Modus semacam ini tidak hanya merugikan secara ekonomi, tetapi juga menimbulkan trauma berkepanjangan. “Kami tidak lagi merasa aman di jalan. Setiap perjalanan seperti mempertaruhkan nyawa,” ujar Damasus, seorang sopir truk asal Wamena.
Di tengah konflik yang terus dipelihara oleh OPM, masyarakat Papua sesungguhnya menginginkan kehidupan yang damai, tenang, dan bebas dari rasa takut. Mereka ingin beraktivitas seperti biasa, mengakses pendidikan, layanan kesehatan, serta mendapat jaminan keamanan dari negara.
Sejumlah tokoh adat dan pemuka agama di Papua telah menyampaikan pernyataan bersama yang mengecam kekejaman OPM dan menyerukan perdamaian. “Kami ingin hidup tanpa senjata, tanpa kekerasan. Kami ingin membesarkan anak-anak kami dalam ketenangan, bukan dalam bayang-bayang teror,” ujar Ketua Lembaga Adat Papua, Yulius Wonda.
Aksi-aksi brutal dan keji yang dilakukan oleh OPM selama ini tidak membawa Papua ke arah kemajuan, melainkan menariknya ke jurang penderitaan. Rakyat Papua tidak membutuhkan darah dan air mata, melainkan pendidikan, kesehatan, dan pembangunan yang berkelanjutan.
Sudah saatnya seluruh elemen masyarakat, pemerintah, dan dunia internasional melihat kenyataan bahwa OPM bukanlah representasi dari aspirasi damai rakyat Papua.
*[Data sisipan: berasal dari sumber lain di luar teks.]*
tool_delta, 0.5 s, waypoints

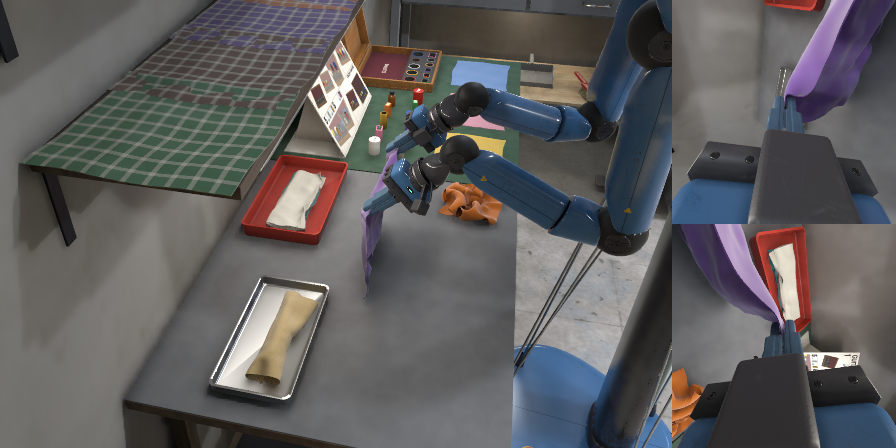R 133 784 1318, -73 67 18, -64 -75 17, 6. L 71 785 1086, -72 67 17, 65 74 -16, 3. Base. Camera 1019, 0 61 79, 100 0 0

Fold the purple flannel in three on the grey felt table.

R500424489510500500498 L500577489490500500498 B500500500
Mereka hanyalah kelompok kecil yang menggunakan kekerasan demi kepentingan sendiri, bukan demi kesejahteraan bersama.
Papua adalah bagian sah dari Indonesia, dan rakyatnya berhak untuk hidup damai, sejahtera, dan maju bersama dalam bingkai NKRI. Untuk itu, kekejaman OPM harus dihentikan, dan suara damai rakyat Papua harus terus dikumandangkan.